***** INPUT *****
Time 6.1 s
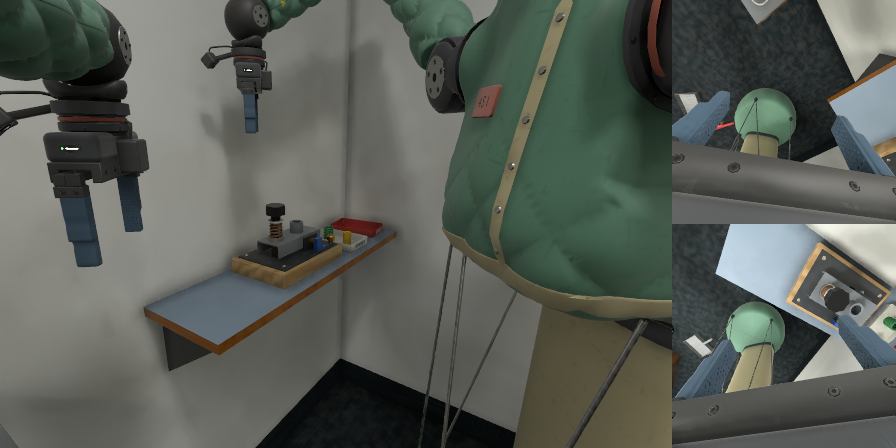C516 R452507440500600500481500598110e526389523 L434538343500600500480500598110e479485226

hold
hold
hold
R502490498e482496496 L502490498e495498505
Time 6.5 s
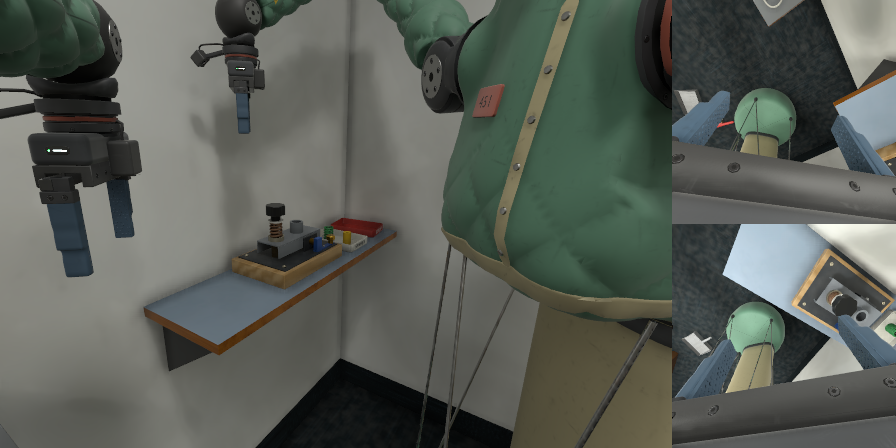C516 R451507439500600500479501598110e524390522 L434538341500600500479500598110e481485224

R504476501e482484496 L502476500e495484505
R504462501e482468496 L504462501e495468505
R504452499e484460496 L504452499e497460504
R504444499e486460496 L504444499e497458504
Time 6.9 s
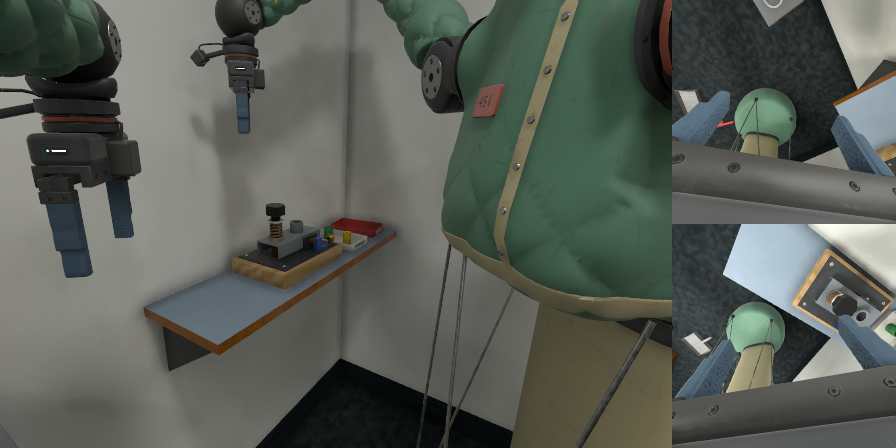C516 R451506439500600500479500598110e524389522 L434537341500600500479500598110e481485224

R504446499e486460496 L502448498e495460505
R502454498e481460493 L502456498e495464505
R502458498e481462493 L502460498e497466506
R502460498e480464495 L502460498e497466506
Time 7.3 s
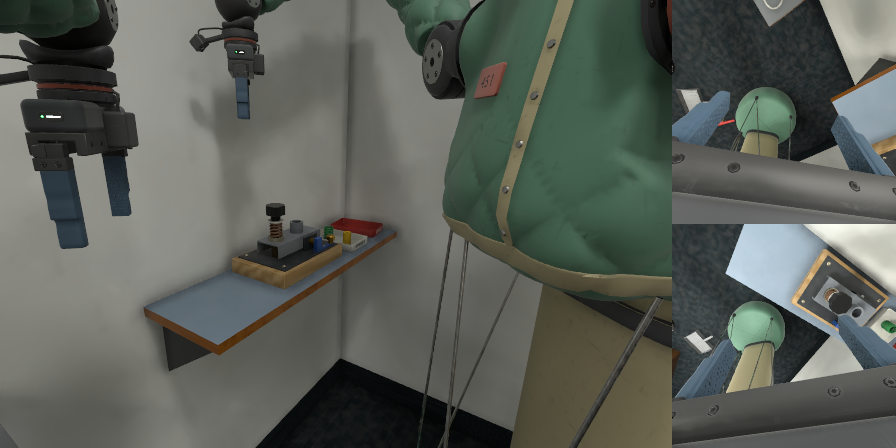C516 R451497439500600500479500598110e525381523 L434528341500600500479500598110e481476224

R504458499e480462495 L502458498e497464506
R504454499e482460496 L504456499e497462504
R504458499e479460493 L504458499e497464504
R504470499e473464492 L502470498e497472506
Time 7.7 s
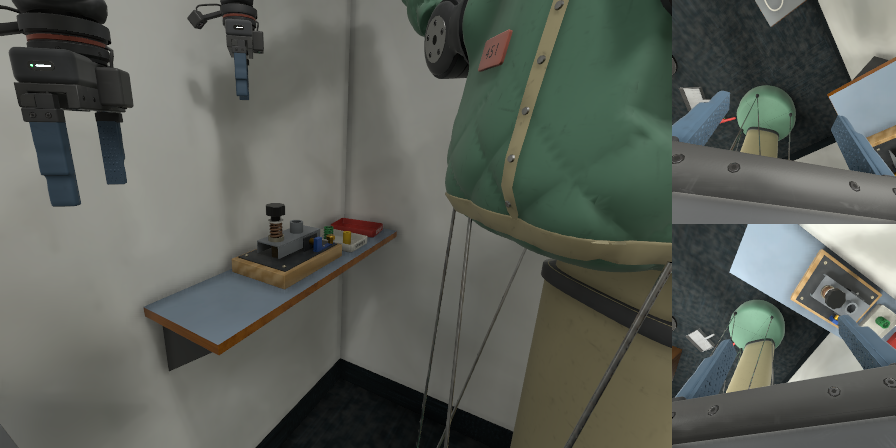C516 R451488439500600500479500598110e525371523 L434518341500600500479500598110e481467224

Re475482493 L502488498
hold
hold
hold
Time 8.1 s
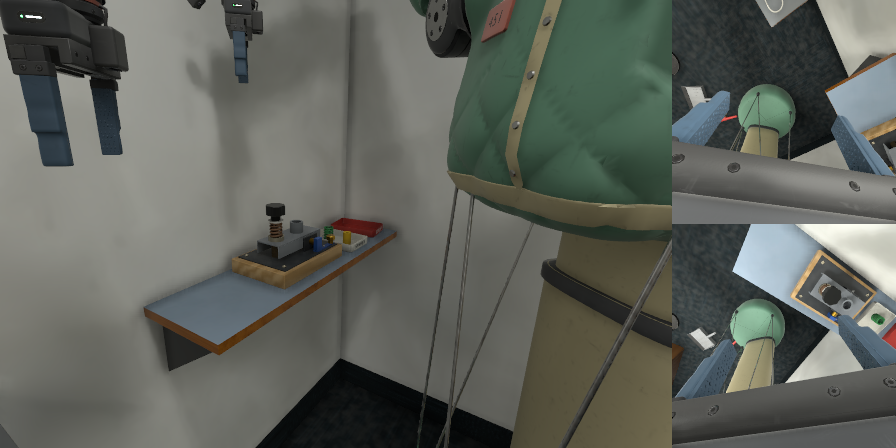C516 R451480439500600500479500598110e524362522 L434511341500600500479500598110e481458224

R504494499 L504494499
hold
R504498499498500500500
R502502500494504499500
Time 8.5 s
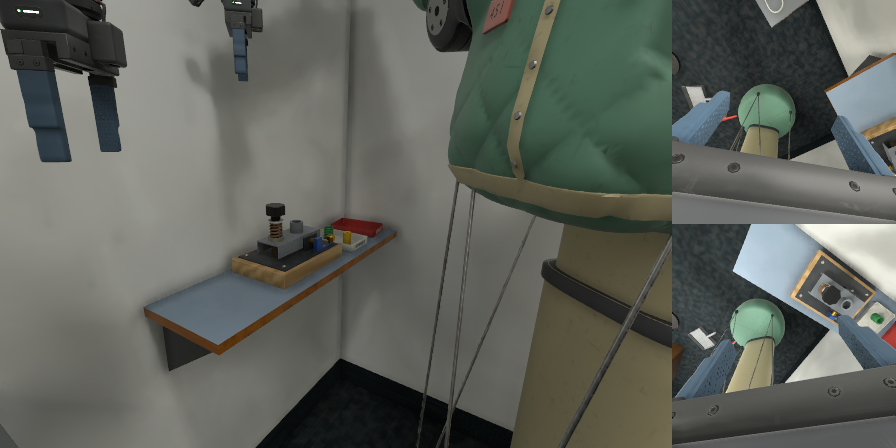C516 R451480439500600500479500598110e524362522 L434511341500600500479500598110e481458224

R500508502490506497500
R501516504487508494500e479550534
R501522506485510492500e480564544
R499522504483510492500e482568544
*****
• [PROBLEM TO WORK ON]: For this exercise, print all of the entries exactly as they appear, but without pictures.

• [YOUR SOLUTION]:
Time 6.1 s
C516 R452507440500600500481500598110e526389523 L434538343500600500480500598110e479485226

hold
hold
hold
R502490498e482496496 L502490498e495498505
Time 6.5 s
C516 R451507439500600500479501598110e524390522 L434538341500600500479500598110e481485224

R504476501e482484496 L502476500e495484505
R504462501e482468496 L504462501e495468505
R504452499e484460496 L504452499e497460504
R504444499e486460496 L504444499e497458504
Time 6.9 s
C516 R451506439500600500479500598110e524389522 L434537341500600500479500598110e481485224

R504446499e486460496 L502448498e495460505
R502454498e481460493 L502456498e495464505
R502458498e481462493 L502460498e497466506
R502460498e480464495 L502460498e497466506
Time 7.3 s
C516 R451497439500600500479500598110e525381523 L434528341500600500479500598110e481476224

R504458499e480462495 L502458498e497464506
R504454499e482460496 L504456499e497462504
R504458499e479460493 L504458499e497464504
R504470499e473464492 L502470498e497472506
Time 7.7 s
C516 R451488439500600500479500598110e525371523 L434518341500600500479500598110e481467224

Re475482493 L502488498
hold
hold
hold
Time 8.1 s
C516 R451480439500600500479500598110e524362522 L434511341500600500479500598110e481458224

R504494499 L504494499
hold
R504498499498500500500
R502502500494504499500
Time 8.5 s
C516 R451480439500600500479500598110e524362522 L434511341500600500479500598110e481458224

R500508502490506497500
R501516504487508494500e479550534
R501522506485510492500e480564544
R499522504483510492500e482568544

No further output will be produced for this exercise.